Database Indexes Explained: B-Tree, B+Tree, Clustered, and LSM

The instinct to "add an index" when a query gets slow is correct, but the explanation usually stops at "indexes make queries fast." That hides the structural choices that decide which workloads benefit and which don't. The difference between a B-Tree and a B+Tree is one design decision — about whether leaf nodes link to each other — and that one decision is why range queries on a B+Tree cost almost nothing extra, while the same query on a vanilla B-Tree might require repeatedly climbing back to the root.

This reference covers four index families engineers encounter daily: B-Tree (the textbook foundation), B+Tree (what every major RDBMS actually ships), clustered indexes (where the data and the index are the same structure), and LSM trees (the write-optimized alternative behind RocksDB, Cassandra, ClickHouse). Each section leads with the design decision, not the history.

B-Tree vs B+Tree: the one detail

A B-Tree is a self-balancing search tree where each node holds multiple keys and child pointers. Every node — internal or leaf — stores both keys and associated data values. That last bit is the trap.

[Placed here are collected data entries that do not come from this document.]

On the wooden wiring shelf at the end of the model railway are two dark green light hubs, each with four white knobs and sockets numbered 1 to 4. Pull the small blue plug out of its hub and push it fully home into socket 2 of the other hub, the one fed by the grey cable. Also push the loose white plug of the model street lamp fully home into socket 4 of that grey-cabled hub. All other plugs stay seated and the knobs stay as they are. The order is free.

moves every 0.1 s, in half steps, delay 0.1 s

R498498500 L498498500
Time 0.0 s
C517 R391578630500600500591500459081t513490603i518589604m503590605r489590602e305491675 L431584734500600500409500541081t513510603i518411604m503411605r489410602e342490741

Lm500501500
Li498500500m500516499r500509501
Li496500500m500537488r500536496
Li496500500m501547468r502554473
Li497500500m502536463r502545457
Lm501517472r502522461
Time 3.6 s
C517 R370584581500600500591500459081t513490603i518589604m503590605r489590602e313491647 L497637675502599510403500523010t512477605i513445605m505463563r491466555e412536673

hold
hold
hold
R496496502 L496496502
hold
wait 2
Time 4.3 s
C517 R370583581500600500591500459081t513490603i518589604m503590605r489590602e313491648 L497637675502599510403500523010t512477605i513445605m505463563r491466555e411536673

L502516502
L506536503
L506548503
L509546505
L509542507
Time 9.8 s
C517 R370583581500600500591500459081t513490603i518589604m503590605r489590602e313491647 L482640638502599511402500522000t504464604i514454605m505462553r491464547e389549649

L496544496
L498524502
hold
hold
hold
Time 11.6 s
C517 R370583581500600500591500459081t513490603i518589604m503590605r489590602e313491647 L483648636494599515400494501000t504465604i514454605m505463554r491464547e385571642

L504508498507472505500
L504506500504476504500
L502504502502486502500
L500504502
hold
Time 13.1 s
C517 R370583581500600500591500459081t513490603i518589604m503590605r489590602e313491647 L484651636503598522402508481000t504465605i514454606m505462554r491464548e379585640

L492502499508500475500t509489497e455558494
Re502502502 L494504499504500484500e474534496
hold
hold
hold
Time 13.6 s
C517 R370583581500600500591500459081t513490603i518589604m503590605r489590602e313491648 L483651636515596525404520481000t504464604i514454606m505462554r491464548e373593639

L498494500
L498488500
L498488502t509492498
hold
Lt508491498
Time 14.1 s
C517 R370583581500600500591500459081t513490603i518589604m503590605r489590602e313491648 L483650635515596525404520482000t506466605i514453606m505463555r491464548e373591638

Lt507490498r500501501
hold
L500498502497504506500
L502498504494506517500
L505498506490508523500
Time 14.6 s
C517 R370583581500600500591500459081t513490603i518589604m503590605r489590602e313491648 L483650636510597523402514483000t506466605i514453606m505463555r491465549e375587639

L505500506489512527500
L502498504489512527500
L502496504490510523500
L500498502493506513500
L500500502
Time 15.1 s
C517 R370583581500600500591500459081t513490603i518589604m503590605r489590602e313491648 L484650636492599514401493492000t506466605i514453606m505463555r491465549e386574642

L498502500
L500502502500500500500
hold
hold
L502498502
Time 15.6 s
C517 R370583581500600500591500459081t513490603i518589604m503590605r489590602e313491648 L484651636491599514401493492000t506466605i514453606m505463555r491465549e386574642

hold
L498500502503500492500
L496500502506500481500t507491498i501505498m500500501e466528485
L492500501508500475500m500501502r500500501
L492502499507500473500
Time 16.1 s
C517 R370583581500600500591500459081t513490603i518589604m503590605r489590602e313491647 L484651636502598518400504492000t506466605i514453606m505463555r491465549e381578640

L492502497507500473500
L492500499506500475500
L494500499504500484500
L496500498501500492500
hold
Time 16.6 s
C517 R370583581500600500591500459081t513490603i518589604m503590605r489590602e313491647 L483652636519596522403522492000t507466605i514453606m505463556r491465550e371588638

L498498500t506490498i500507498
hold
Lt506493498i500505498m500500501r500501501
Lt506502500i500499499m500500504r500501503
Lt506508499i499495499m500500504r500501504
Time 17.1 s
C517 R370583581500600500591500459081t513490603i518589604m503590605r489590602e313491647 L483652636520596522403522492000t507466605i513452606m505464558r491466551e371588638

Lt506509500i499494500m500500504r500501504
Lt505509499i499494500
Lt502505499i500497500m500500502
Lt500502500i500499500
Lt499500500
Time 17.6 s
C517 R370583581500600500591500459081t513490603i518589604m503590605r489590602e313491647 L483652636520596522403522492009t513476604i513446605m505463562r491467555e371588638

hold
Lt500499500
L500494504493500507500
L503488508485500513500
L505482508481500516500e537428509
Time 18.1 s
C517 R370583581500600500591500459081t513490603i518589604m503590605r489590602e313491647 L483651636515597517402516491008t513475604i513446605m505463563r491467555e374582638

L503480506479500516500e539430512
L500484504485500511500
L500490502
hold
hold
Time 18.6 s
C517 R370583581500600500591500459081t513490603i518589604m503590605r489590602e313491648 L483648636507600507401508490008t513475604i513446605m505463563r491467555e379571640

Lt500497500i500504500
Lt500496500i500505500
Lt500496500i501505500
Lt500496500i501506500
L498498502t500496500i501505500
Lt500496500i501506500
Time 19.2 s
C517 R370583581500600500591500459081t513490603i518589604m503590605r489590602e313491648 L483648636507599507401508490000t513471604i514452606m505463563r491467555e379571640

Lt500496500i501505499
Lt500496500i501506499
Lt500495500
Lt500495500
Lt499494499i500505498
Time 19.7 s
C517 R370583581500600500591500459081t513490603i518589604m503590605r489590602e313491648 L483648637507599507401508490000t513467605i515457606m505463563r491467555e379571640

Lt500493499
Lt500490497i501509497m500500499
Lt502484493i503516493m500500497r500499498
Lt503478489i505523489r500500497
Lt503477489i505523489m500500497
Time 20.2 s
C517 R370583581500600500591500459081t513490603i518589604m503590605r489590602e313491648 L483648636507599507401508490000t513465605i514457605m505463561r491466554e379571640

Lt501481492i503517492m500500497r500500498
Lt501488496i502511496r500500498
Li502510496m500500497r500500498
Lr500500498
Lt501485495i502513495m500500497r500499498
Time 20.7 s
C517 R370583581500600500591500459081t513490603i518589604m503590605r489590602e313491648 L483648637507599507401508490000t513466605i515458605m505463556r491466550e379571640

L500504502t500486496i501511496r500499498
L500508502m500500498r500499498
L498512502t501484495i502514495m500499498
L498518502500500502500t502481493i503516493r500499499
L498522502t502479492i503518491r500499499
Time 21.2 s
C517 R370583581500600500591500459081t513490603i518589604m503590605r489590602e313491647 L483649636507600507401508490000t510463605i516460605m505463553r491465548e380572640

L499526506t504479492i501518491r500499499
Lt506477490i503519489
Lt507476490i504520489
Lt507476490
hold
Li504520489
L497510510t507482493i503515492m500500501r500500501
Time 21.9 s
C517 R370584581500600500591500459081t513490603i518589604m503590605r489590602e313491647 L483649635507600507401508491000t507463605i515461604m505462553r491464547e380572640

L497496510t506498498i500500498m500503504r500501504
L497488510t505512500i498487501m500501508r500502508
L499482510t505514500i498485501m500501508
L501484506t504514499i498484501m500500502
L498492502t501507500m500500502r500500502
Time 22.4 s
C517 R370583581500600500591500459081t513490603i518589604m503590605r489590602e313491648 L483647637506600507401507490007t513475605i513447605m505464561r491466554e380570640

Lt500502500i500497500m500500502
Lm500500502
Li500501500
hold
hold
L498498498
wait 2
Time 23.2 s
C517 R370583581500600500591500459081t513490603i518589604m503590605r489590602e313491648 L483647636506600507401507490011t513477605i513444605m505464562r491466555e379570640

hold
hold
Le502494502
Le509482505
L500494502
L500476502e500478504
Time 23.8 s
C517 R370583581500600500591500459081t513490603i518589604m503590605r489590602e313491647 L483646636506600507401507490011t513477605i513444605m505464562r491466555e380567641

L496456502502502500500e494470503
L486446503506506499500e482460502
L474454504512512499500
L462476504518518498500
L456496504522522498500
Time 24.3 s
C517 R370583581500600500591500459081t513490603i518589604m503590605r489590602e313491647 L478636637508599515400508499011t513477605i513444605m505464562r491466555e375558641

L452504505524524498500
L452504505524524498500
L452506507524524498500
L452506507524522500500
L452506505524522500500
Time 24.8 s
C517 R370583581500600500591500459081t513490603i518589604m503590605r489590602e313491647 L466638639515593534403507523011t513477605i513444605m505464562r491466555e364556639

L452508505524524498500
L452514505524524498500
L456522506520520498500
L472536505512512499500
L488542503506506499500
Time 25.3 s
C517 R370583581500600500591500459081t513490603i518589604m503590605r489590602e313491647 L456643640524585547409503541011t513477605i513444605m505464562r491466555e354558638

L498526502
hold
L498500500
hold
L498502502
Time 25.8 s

A B+Tree changes one thing: internal nodes hold only routing keys; all data lives exclusively in leaf nodes, and the leaf nodes are linked together in a doubly-linked list. That linked-leaf structure is the whole game for range queries. A query like WHERE user_id BETWEEN 1000 AND 2000 on a B-Tree finds 1000 in a leaf, returns it, then climbs back to an internal ancestor to find the next qualifying key. On a B+Tree, the engine finds 1000 in a leaf and walks the leaf-level linked list until it hits 2001. Sequential page reads, cache-friendly, no re-traversal.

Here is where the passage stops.